Это небольшое произведение словно обозначает собой наибольший упадок в психическом (не в художественном!) отношении. Пером здесь водит скепсис по отношению ко всему доныне им созданному. Ведь общественное развитие пошло совсем по иному пути, чем тот, что был предначертан в творчестве Жан-Поля. Сама по себе Германия оказалась не способной ни к революции, ни к реформам. Не любовь к человеку, а ненависть и война определяют ход событий. Напрасно Жан-Поль набрасывал образы своих «возвышенных людей». В результате усиливающегося капиталистического развития люди все больше становятся односторонними. Жан-Поль стал трезвее, он и действительность видит более трезво. После победы Наполеона казалось, что Германия начинает все снова, так и он начинает все сначала. В «Озорных летах» он еще ставил перед собой высокие цели, но капитулировал перед действительностью. Теперь таких целей у него нет. Но и другой жизни и другого опыта у него тоже нет. И, стало быть, приходится работать со старым запасом, однако теперь он видит и использует его по-другому. Это ведет к более ясному видению реальности и – к пародии.
В «Путешествии походного проповедника Шмельце во Флец», первом из поздних повествовательных сочинений, используются персонажи ранних идиллий, но с целью прямо противоположной. Обращает на себя внимание семейное сходство военного духовника Шмельцле с Квинтом Фиксляйном. Но тому писатель с улыбкой сочувствовал, а этого безжалостно высмеивает. Шутка (ее рассказывает заглавный персонаж, принимая при этом героическую прозу) преподносится как портрет труса наполеоновского, то есть современного военного времени; но на самом деле это отчет о болезни психопатической личности, которой следовало бы носить по крайней мере первое имя своего автора.
Здесь страх перед неприятелем превращен в повод, а не в предмет повествования; с веселостью такого рода примирится лишь тот, кто склонен видеть комическое в невротических состояниях навязчивости. На основе частой у Жан-Поля фабулы путевого очерка описываются все виды навязчивого страха (психиатры называют их фобиями) и меры борьбы с ними. Аттила Шмельцле не только постоянно боится насилия, грозы, огня, воровства, но и того, что его подпись может оказаться неразборчивой. Он избегает пляжей из страха, что придется спасать тонущего и при этом самому утонуть. Его удручает страх перед будущим страхом и мучает боязнь неадекватных поступков: как бы не засмеяться в момент причастия или не крикнуть во время проповеди в сторону церковной кафедры: «Я тоже здесь, господин пастор!» Уезжая куда-нибудь, он оставляет жене список правил поведения при несчастных случаях, у цирюльника переживает смертельный страх, не в силах избавиться от мысли, что тот может полоснуть его бритвой по горлу.

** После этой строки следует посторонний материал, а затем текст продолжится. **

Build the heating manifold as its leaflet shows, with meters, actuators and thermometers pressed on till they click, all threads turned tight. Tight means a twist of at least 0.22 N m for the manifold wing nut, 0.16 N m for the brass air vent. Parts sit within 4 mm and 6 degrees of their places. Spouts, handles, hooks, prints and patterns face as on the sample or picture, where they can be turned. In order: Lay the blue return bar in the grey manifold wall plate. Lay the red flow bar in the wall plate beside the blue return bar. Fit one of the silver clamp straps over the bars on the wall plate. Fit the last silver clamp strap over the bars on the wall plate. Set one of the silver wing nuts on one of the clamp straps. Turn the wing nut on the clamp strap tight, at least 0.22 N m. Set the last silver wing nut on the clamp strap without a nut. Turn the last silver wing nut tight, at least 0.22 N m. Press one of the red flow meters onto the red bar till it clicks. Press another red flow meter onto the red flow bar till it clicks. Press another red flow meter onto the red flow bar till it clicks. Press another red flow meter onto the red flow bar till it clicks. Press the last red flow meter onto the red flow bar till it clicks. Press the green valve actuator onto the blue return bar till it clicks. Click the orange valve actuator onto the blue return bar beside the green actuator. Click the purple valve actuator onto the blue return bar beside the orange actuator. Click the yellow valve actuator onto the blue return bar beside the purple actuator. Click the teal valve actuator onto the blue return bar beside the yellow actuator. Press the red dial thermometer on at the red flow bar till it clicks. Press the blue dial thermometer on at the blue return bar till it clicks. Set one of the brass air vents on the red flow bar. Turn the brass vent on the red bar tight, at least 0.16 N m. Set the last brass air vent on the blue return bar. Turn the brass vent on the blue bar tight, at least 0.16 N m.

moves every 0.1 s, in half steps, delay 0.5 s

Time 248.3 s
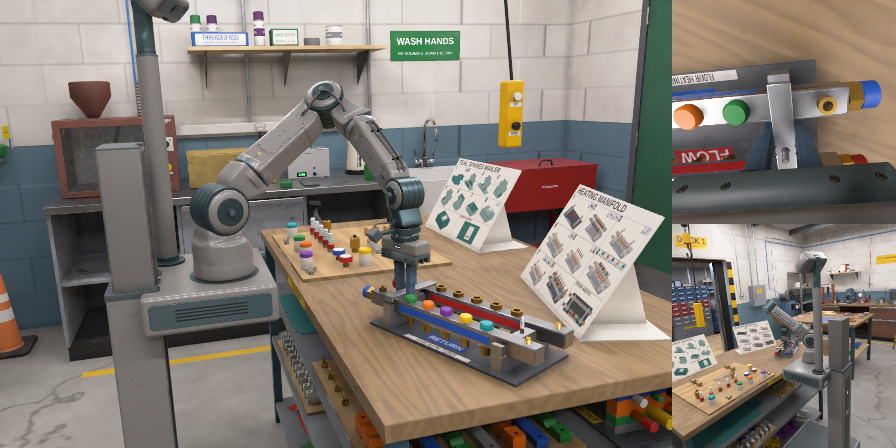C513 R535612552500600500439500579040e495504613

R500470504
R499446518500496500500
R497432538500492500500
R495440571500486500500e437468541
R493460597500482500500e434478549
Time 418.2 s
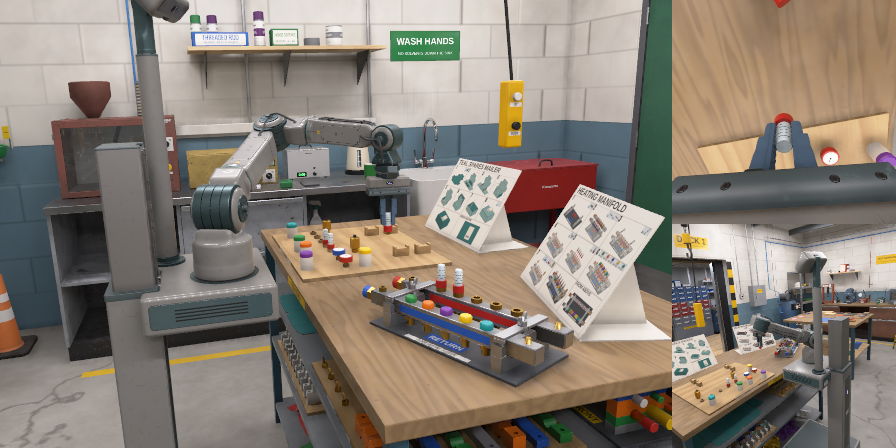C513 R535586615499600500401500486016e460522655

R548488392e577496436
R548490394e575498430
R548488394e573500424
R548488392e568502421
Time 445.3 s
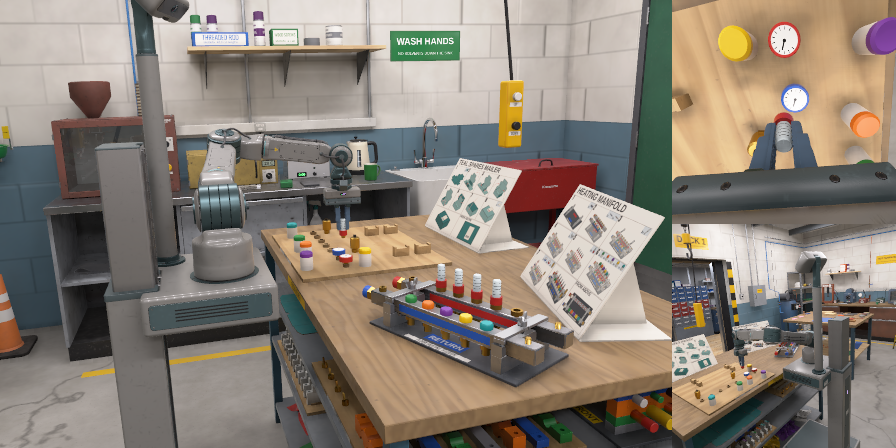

Это написано после пережитых военных ужасов 1806 года. Кое в чем узнается жан-полевская фобия. Но и без доказательств видно, что так может написать лишь тот, кто сам испытал все это. Жан-Поль утверждает, будто очень смеялся, когда писал эту книгу. Возможно, подобная работа облегчила ему душу. Но едва ли можно посмеяться над такой историей в наше время, когда неврозы угрожают стать социальной болезнью.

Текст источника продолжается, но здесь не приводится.